Wednesday, December 3, 2014

Getting one's mojo back

The first two days of this week were defeating: days on which it seemed I couldn't find a groove teaching, coordinating, parenting, husbanding . . . you name it, I felt like I was off. I was due for a good day teaching, and I think I got it today.

At least in two of the three classes I teach. The other, okay, I'm still off my game a little bit.

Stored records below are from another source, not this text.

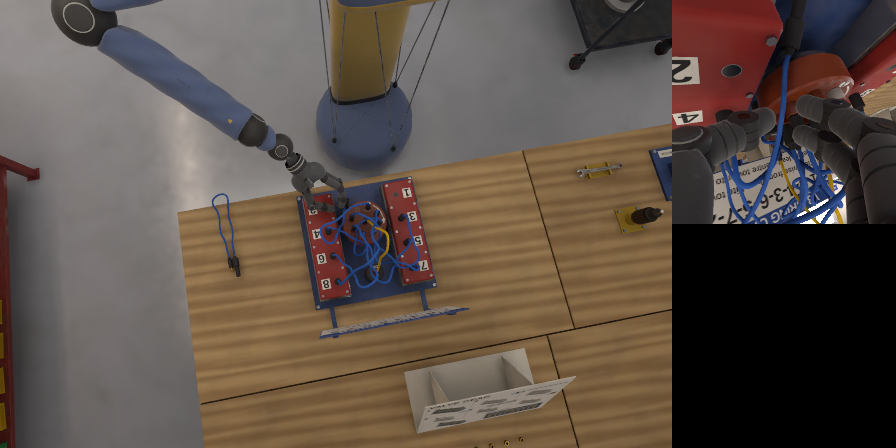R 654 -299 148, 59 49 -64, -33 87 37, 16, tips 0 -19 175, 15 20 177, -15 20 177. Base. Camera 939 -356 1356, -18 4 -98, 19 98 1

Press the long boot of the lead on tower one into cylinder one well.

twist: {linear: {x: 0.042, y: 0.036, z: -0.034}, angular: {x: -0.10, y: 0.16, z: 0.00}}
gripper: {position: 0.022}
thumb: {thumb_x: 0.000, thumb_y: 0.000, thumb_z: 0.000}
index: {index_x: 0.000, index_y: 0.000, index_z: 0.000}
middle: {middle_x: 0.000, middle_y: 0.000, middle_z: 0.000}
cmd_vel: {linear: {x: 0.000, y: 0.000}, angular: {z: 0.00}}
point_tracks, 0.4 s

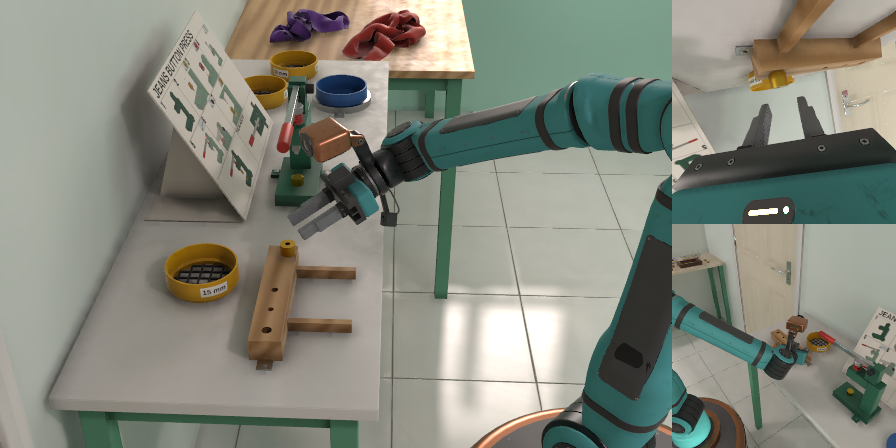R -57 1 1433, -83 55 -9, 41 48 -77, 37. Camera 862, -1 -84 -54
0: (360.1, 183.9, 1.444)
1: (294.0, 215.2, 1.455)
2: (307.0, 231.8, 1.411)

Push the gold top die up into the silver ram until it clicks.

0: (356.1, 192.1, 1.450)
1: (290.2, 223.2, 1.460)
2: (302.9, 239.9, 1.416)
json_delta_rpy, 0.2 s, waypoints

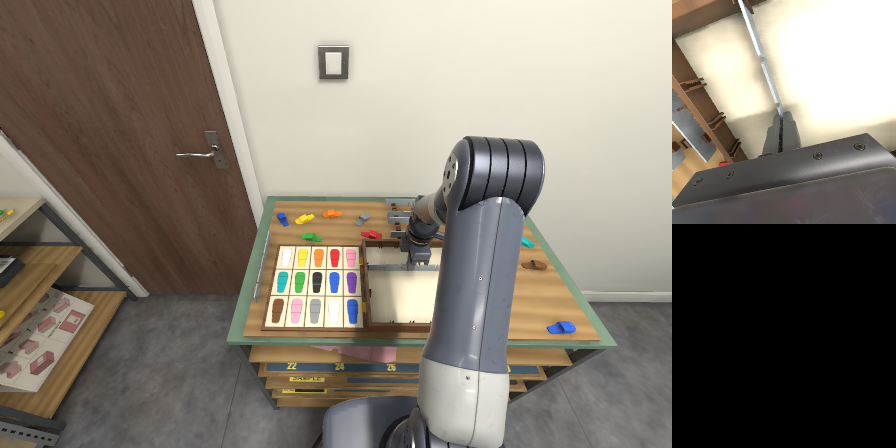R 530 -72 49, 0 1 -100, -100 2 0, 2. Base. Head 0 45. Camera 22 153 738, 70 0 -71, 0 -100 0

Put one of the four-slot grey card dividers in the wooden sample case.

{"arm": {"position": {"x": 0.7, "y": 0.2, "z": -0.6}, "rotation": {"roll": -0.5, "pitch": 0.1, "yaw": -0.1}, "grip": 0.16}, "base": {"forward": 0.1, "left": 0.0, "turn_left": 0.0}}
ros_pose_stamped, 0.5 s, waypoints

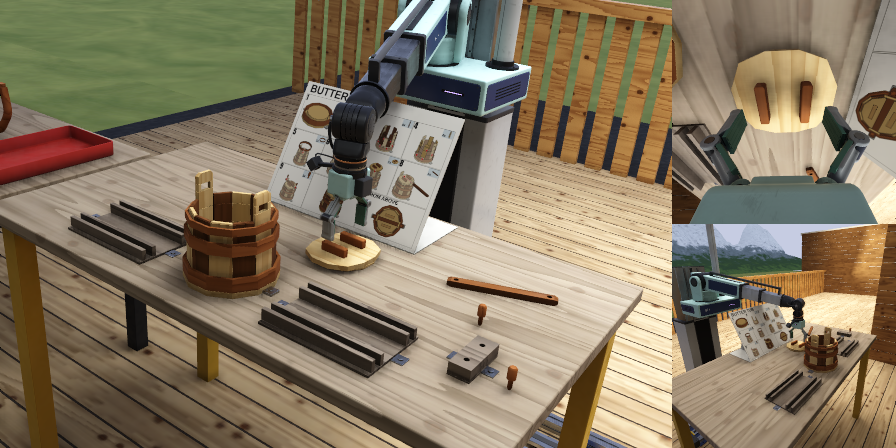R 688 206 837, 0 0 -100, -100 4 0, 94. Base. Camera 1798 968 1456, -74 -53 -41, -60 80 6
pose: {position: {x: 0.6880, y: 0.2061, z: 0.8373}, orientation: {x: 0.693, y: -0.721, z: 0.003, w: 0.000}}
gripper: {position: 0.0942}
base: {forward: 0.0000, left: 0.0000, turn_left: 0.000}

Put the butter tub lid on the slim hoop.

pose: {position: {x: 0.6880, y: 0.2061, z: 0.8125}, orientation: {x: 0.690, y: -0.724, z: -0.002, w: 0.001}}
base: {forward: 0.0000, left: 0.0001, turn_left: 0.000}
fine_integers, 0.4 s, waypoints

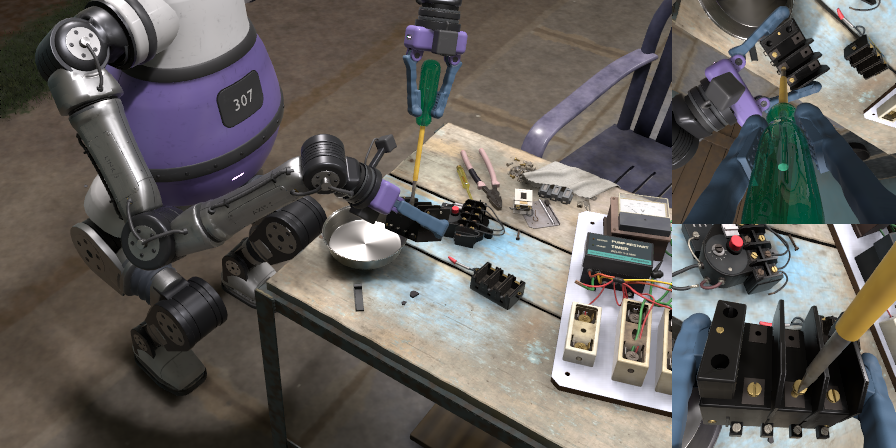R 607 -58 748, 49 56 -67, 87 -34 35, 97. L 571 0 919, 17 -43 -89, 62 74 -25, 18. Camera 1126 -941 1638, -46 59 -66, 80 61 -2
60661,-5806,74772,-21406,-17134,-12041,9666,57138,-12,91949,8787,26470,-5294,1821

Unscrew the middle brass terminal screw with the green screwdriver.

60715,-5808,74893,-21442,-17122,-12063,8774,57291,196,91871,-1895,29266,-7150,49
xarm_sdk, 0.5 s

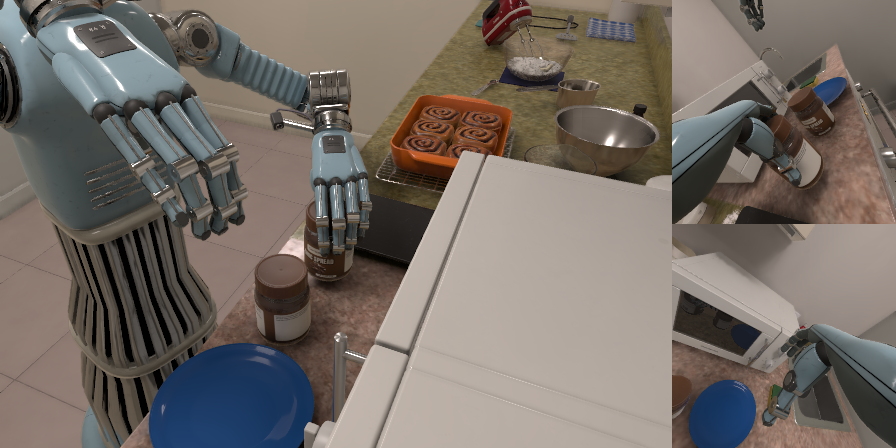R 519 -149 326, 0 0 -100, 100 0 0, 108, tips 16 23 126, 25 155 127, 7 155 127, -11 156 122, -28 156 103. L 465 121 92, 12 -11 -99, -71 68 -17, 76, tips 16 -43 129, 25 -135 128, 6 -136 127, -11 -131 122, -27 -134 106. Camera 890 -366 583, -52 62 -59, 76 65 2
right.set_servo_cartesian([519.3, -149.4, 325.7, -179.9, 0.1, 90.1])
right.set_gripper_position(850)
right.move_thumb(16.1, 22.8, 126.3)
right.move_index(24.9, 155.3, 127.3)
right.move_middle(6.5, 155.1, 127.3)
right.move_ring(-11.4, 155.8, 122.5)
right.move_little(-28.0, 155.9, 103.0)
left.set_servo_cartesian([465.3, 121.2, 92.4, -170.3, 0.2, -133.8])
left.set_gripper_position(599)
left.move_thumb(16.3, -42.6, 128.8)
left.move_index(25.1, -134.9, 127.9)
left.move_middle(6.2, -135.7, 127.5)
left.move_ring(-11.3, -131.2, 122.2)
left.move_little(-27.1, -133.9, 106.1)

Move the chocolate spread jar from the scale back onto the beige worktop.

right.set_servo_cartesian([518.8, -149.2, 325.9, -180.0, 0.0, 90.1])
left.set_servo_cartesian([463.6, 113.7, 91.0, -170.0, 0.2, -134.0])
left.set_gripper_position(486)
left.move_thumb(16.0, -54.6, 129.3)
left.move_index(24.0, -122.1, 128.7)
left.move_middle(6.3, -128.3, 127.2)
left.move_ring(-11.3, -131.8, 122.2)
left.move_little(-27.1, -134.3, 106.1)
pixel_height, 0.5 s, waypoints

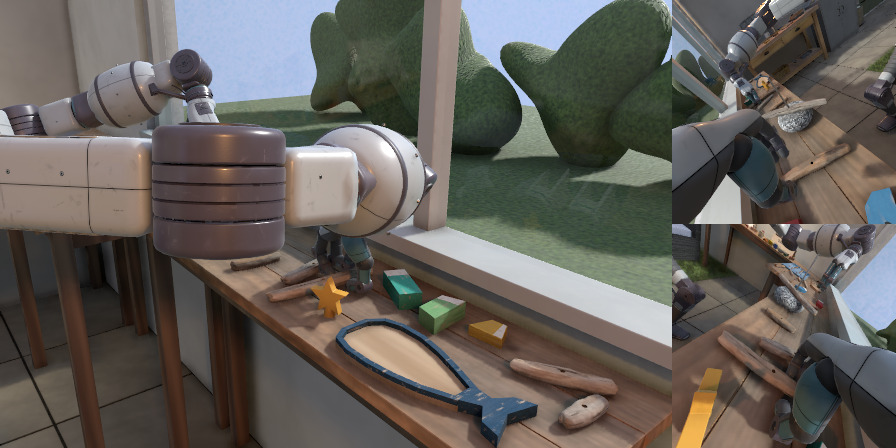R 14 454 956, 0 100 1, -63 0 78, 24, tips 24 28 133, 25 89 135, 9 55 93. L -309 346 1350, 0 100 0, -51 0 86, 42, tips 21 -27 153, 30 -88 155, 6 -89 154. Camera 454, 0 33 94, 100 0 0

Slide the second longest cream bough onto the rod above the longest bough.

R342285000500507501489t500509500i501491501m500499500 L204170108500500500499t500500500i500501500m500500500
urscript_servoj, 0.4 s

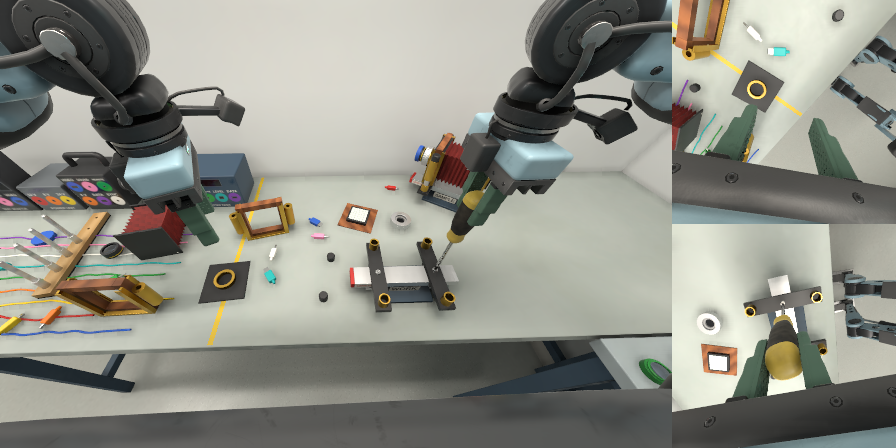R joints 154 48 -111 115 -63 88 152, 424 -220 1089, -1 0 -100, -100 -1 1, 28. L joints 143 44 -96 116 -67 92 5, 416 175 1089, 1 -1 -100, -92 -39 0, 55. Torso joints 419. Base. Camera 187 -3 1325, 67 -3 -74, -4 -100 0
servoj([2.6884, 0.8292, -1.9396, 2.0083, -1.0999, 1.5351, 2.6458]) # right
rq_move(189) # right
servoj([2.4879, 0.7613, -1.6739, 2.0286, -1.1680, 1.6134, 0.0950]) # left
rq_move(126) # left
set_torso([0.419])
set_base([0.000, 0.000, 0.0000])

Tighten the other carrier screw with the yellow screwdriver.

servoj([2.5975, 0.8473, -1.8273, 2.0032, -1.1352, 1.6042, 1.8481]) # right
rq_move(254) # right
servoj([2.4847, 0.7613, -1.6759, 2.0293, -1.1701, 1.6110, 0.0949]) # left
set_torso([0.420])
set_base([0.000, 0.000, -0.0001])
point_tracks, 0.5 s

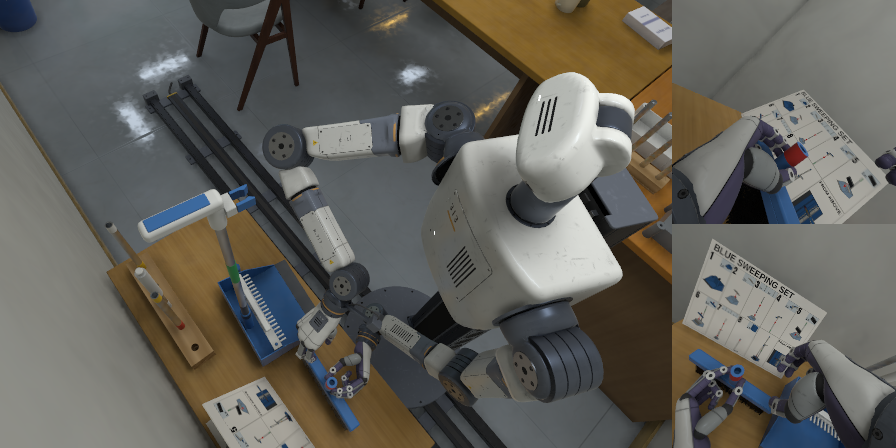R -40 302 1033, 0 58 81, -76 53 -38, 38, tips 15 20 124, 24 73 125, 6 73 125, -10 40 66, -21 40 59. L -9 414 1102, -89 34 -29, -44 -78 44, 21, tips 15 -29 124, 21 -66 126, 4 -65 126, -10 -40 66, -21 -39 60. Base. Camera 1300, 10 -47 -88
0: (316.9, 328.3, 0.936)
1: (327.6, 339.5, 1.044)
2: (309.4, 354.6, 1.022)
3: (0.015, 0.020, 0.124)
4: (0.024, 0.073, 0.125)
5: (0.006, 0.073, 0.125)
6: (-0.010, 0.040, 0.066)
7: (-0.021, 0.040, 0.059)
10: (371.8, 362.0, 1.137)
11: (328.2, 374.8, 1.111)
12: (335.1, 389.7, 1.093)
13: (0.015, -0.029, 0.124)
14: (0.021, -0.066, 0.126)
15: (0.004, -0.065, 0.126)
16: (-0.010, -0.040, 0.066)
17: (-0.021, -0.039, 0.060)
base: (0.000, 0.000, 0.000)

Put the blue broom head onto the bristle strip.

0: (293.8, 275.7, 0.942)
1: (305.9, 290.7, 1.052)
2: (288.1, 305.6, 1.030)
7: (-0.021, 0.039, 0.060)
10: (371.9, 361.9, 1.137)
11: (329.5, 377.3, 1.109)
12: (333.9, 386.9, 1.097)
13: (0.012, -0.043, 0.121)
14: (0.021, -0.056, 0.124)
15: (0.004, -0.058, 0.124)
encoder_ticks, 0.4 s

Back to Macro. I came across a great column written by Catherine Rampell in The Washington Post. It did a very good job summarizing the health of the U.S. economy, and therefore served as a good review of recent course content. Moreover, her column contained a rich assortment of references and allusions. Good writing is filled with references that intrigue, inspire, and offer meaning on different levels. If one doesn't get those references, one cannot appreciate what they're reading. Heck, one might not even understand it.

So, I challenged my students to take her column, and use their phones to Google three references. Here's what we learned . . .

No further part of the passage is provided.